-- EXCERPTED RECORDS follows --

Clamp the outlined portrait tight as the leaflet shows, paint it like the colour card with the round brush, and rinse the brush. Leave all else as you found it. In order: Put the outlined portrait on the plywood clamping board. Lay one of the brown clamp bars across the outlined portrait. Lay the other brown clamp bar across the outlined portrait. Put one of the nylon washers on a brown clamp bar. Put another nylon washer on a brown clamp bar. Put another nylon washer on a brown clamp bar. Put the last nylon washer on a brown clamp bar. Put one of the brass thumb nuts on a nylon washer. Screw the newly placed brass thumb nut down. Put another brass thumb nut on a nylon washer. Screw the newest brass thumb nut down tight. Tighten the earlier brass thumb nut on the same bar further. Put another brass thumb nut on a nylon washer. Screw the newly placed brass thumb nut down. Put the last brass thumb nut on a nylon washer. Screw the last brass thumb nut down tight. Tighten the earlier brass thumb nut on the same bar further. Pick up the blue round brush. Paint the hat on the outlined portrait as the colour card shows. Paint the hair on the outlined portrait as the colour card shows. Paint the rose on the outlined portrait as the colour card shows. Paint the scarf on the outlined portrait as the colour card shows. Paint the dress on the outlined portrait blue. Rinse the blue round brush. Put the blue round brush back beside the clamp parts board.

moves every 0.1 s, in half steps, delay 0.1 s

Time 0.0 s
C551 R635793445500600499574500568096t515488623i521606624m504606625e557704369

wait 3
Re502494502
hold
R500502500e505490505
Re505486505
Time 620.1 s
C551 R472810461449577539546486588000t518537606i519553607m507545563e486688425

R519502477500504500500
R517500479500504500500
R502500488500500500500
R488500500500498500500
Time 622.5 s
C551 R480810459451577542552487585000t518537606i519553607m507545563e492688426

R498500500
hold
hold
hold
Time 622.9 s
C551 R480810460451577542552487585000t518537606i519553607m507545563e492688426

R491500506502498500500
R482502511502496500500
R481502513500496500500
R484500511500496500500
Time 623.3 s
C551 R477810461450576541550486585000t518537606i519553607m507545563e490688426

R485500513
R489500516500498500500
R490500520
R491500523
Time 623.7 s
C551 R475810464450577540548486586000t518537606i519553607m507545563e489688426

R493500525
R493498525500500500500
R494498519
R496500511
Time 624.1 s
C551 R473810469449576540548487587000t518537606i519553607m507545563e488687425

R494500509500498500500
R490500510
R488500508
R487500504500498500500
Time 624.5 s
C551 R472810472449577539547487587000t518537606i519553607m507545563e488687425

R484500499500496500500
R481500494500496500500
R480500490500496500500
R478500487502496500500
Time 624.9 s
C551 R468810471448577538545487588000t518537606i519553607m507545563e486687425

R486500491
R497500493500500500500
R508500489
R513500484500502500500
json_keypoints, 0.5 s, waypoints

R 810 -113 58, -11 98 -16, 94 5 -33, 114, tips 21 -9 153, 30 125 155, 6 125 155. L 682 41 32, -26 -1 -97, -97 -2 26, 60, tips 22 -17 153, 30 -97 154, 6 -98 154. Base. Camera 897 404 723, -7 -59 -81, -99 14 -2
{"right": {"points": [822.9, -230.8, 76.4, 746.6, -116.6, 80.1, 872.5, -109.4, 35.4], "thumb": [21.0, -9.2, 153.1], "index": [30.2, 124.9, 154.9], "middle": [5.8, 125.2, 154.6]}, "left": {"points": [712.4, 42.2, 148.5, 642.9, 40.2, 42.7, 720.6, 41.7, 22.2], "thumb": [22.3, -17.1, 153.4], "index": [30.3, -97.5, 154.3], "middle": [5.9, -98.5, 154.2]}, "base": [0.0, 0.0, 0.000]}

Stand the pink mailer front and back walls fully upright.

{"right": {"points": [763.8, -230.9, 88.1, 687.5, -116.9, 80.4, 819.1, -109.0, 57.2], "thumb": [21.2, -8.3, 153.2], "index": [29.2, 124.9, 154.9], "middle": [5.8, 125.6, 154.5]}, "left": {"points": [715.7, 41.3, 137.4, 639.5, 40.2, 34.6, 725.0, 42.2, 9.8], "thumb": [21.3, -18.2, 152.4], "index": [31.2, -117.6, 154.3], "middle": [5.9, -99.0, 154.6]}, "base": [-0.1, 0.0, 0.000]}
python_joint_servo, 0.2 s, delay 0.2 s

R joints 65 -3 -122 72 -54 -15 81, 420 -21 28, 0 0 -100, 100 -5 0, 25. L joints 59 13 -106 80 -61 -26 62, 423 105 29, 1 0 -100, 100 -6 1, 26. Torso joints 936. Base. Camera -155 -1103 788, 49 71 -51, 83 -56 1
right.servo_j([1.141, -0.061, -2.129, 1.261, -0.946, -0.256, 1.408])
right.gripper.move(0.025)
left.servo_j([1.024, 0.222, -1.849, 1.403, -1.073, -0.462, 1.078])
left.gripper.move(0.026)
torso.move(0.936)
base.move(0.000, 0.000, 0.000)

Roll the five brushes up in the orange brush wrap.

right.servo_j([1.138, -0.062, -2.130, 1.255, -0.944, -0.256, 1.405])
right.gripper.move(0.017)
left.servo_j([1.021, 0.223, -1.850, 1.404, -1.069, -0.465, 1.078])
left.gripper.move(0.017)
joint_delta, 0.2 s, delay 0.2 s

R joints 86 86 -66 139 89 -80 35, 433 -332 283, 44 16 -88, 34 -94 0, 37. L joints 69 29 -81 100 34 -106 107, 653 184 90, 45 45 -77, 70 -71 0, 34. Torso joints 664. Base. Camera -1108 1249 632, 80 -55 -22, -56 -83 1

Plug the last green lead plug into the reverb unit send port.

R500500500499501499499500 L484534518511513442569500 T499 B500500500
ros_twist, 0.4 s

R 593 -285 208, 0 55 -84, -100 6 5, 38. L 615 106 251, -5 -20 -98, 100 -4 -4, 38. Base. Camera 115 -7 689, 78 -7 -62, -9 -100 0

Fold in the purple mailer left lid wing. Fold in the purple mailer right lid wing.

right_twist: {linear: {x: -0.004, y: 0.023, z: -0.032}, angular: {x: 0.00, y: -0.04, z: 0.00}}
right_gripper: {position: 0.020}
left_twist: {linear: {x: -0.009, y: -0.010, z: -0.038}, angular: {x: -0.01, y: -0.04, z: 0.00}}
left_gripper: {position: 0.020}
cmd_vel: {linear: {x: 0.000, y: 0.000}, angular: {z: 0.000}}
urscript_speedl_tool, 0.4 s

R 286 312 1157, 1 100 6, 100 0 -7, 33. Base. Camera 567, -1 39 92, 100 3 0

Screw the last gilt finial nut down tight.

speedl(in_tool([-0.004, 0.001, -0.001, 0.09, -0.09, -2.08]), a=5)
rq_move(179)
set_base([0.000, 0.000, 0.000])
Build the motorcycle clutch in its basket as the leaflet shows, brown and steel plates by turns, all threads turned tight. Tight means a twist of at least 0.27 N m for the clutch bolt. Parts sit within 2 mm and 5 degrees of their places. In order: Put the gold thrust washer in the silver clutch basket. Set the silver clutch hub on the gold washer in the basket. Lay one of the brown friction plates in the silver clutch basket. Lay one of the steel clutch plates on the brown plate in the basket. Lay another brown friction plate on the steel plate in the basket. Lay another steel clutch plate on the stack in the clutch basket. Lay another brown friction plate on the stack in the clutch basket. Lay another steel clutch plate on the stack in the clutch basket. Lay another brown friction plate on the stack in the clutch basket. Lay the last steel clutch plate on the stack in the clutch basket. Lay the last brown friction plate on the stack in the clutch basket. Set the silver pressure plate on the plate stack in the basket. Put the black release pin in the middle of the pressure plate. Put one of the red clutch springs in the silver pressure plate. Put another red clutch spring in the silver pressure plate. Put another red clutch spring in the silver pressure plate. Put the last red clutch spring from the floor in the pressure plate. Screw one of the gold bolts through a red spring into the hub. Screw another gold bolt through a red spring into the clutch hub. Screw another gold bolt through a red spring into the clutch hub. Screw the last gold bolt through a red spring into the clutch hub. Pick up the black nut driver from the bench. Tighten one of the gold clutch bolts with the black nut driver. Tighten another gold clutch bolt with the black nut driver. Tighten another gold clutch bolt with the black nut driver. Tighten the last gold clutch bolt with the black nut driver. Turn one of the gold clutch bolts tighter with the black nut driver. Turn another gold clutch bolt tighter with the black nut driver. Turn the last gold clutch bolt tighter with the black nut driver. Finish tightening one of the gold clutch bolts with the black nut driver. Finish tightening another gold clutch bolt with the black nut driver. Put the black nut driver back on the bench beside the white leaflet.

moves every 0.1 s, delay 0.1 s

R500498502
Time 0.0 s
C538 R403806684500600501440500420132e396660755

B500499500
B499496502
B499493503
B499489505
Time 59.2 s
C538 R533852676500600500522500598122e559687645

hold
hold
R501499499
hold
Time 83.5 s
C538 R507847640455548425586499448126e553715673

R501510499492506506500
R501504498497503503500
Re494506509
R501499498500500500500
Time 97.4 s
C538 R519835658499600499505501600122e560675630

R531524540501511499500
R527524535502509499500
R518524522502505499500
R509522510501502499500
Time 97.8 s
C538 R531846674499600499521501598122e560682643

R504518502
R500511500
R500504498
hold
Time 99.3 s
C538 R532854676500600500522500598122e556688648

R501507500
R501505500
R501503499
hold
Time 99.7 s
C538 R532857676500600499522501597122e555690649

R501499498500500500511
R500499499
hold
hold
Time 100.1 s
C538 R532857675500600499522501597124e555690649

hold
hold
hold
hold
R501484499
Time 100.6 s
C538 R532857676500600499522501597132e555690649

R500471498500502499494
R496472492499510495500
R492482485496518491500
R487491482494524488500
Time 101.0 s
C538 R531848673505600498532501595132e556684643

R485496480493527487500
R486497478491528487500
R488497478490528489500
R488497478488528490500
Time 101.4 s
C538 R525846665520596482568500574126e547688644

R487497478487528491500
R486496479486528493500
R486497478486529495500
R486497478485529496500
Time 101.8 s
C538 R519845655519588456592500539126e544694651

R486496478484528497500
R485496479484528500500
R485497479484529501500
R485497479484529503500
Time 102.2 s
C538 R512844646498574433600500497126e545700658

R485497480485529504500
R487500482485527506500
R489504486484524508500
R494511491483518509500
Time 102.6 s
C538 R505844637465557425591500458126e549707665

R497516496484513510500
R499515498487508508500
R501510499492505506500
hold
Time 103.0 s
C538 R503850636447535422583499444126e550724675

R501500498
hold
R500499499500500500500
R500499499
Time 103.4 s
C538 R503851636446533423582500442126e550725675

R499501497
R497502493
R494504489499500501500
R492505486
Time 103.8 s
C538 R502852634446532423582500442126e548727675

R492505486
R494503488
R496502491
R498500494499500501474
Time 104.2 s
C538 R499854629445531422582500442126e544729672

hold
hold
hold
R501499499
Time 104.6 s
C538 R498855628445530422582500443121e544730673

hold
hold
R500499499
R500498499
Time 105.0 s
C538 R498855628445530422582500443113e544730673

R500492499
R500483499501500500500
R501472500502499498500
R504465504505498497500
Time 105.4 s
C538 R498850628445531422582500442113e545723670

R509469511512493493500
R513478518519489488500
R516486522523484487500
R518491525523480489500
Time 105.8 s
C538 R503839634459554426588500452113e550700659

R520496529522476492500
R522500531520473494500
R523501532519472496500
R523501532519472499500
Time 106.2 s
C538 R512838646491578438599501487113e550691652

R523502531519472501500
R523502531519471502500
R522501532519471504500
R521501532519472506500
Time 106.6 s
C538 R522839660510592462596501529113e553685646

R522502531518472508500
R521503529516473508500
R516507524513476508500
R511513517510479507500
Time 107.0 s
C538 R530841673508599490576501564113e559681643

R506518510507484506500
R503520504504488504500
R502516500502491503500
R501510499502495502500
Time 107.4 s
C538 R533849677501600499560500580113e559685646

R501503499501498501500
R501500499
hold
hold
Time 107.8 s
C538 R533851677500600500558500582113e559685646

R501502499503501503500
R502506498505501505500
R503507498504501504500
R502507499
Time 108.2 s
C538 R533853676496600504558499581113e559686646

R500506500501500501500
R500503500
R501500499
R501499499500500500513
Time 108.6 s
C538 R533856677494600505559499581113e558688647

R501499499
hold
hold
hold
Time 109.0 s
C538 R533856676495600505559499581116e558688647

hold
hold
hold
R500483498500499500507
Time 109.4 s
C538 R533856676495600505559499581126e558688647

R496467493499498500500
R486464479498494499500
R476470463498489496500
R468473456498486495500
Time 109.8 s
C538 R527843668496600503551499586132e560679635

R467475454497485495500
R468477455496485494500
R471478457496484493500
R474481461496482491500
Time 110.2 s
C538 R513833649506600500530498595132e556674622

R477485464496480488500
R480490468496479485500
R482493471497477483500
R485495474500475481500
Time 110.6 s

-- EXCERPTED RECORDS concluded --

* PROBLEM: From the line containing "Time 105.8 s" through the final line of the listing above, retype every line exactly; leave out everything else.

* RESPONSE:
Time 105.8 s
C538 R503839634459554426588500452113e550700659

R520496529522476492500
R522500531520473494500
R523501532519472496500
R523501532519472499500
Time 106.2 s
C538 R512838646491578438599501487113e550691652

R523502531519472501500
R523502531519471502500
R522501532519471504500
R521501532519472506500
Time 106.6 s
C538 R522839660510592462596501529113e553685646

R522502531518472508500
R521503529516473508500
R516507524513476508500
R511513517510479507500
Time 107.0 s
C538 R530841673508599490576501564113e559681643

R506518510507484506500
R503520504504488504500
R502516500502491503500
R501510499502495502500
Time 107.4 s
C538 R533849677501600499560500580113e559685646

R501503499501498501500
R501500499
hold
hold
Time 107.8 s
C538 R533851677500600500558500582113e559685646

R501502499503501503500
R502506498505501505500
R503507498504501504500
R502507499
Time 108.2 s
C538 R533853676496600504558499581113e559686646

R500506500501500501500
R500503500
R501500499
R501499499500500500513
Time 108.6 s
C538 R533856677494600505559499581113e558688647

R501499499
hold
hold
hold
Time 109.0 s
C538 R533856676495600505559499581116e558688647

hold
hold
hold
R500483498500499500507
Time 109.4 s
C538 R533856676495600505559499581126e558688647

R496467493499498500500
R486464479498494499500
R476470463498489496500
R468473456498486495500
Time 109.8 s
C538 R527843668496600503551499586132e560679635

R467475454497485495500
R468477455496485494500
R471478457496484493500
R474481461496482491500
Time 110.2 s
C538 R513833649506600500530498595132e556674622

R477485464496480488500
R480490468496479485500
R482493471497477483500
R485495474500475481500
Time 110.6 s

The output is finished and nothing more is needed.